Currently around 1744 gigalitres of groundwater are extracted from the Murray-Darling Basin per year. The 2010 guide to the draft plan recommended a decrease in that usage by 160 gigalitres. In contrast the new draft plan calls for an increase in groundwater usage by an additional 2,760 gigalitres per year, taking it to a total of 4,340 gigalitres of groundwater being extracted from the Basin. But there’s been no reason given for the “major u-turn” in groundwater policy from the 2010 guide, says Simmons.

“The lack of justification for such large changes to groundwater extraction levels raises serious concerns about the groundwater extraction levels in the draft Basin Plan and the decision to not include an analysis of groundwater reductions in the surface water model,” said the Wentworth Group in its report released last week.

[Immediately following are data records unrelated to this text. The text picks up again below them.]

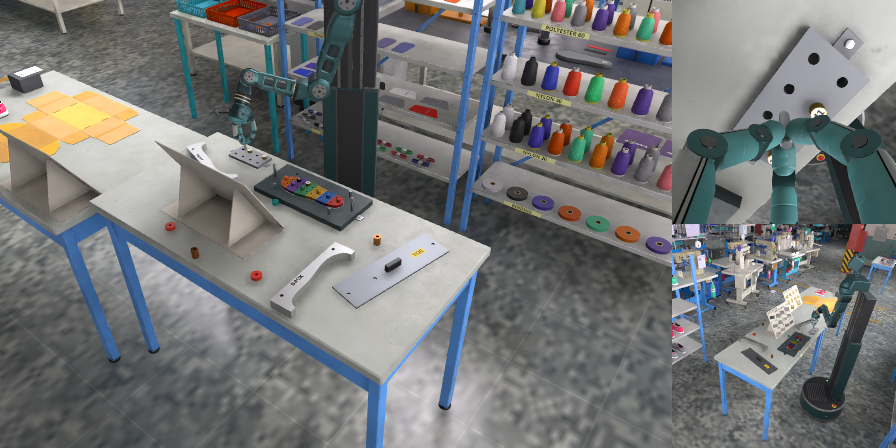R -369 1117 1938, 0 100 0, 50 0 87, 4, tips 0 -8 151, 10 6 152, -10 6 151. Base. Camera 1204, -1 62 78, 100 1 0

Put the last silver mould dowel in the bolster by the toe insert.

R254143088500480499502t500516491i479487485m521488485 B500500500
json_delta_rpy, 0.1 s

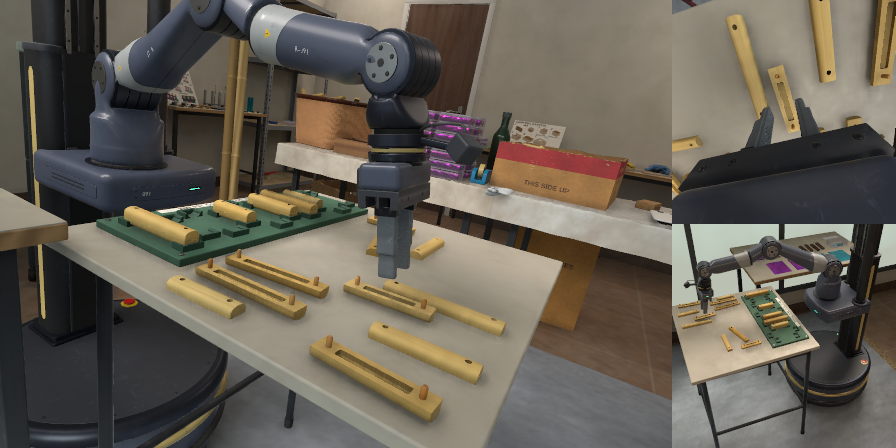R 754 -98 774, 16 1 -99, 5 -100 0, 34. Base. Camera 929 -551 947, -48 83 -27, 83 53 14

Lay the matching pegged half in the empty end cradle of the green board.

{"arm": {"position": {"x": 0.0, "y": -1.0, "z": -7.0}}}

Simmons agreed with the criticisms raised by the Wentworth Group, declaring “it’s absolutely clear that the Wentworth Group has got it right, they’re spot on in their analysis of that document.”

For Simmons, the groundwater changes without scientific justification raise “real issues around trust, confidence and transparency” in the Murray Darling Basin Plan and Authority.

“It really does beg the question about our confidence in the project and its ability to deliver ultimately what it needs to, and that is a healthy, working river system,” added Simmons.

In Australia groundwater is mainly used for irrigation, agriculture, mining (including coal seam gas) and drinking water in regional areas. “We’ve got to husband the groundwater resource with great care if and when we need them,” said Simmons, noting the huge social, economic and environmental demands on it.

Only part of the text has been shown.